Ванира отправилась качать проснувшегося сына, надеяться, отец или Фарим скоро пришлют послание.

Очнуться Огато заставил новый всплеск боли в боку. Он зарычал, приподнимая верхнюю губу, потом кое-как разлепил глаза, перед которыми все плыло и было подернуто туманом.
- Тише, тише, - утешил его голос Нтомы. - Все хорошо, Волк. Корабли уже взяты морскими, наши мертвые преданы огню, раненых выхаживают. Чужаков свалили в ямы и засыпали землей, чтобы не распространять заразу. Взяли с них доспехи и их странное оружие. Всем доволен?
- Нтома... А со мной-то что случилось? - удивился вождь, не помнивший, чтобы его ранили.
- Да, это их странное оружие. Ты был ранен. Лежи, Волк.
- Позор какой, свалился от какой-то царапины, - пробормотал мужчина, хмурясь.
- Ты лишился чуть ли не половины крови в теле, Волк. Вот, выпей, оно поможет восстановить кровь, - в губы ему ткнулся край чаши.
- Опять твои мерзкие зелья, Нтома! - почти бодро передернулся Огато, выпив все до капли. - Из чего ты варишь их? Из жабьих потрохов и помета летучих мышей?
- Я ведь могу тебе и ответить, Волк. Все, теперь спи, я написал птице, что ты ранен, отсыпаешься и поправляешься.
- Зачем было волновать Ньяли, - пробурчал вождь волков. - И я скоро встану, что мне разлеживаться?
- Все, спи, - Нтома укрыл его одеялом. - Иначе тебя повезут обратно на носилках между конями, как ребенка. Хочешь?

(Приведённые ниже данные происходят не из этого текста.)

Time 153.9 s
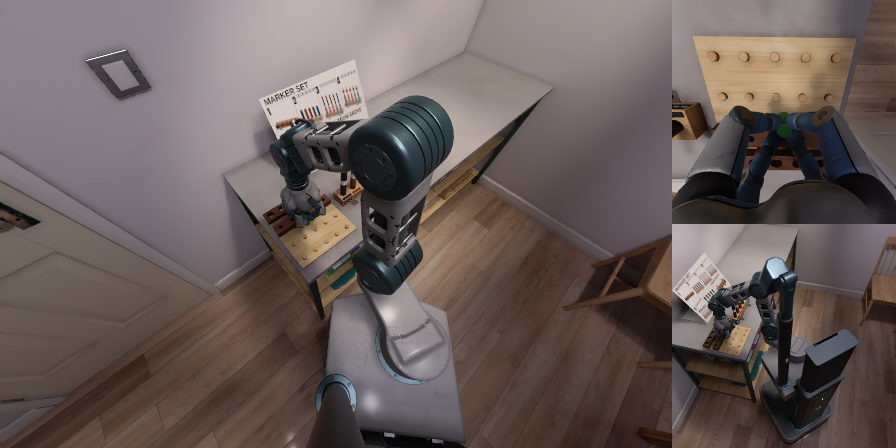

Гримаса на лице Огато сказала все яснее слов. Он был в курсе, что Нтому стоит слушаться, чтобы хотя бы суметь сесть на коня перед возвращением.
- Постой, скажи, как там Эоки? И Фарим?
- Меченый обзавелся парой новых шрамов, но его они даже украсили. Эоки безбожно ругается, его ранили в плечо.
- Ничего, ему тоже полезно посидеть дома, заняться, наконец, свадьбой, а то полгода тянул льва за яйца.
Нтома легонько дал вождю в лоб, чтоб замолк и заснул уже. Пришлось повиноваться - шаман мог и надежнее усыпить, споив какое-нибудь особо гадостное зелье, от которого потом неделю чувство, что все степные шакалы во рту гадили.

Нтома и впрямь прислал Ньяли узелковое письмо. Чтоб оракул не волновался. Получив его не с соколом, а уже с обычным гонцом, юноша успокоился. Ранен - это не убит, и мир устоял, можно жить дальше. Значит, завтра будет новый день, и за ним еще. А потом в Омалайя вернется вождь волков, и будет много работы, ведь старик Коккиали не зря велел захватить чужие корабли. И Уакота-Утуа изменится, станет сильнее, племена сплотятся, чтобы однажды превратиться в единый народ...
Перед глазами оракула больше не было тьмы, он видел будущее, он видел солнце нового мира.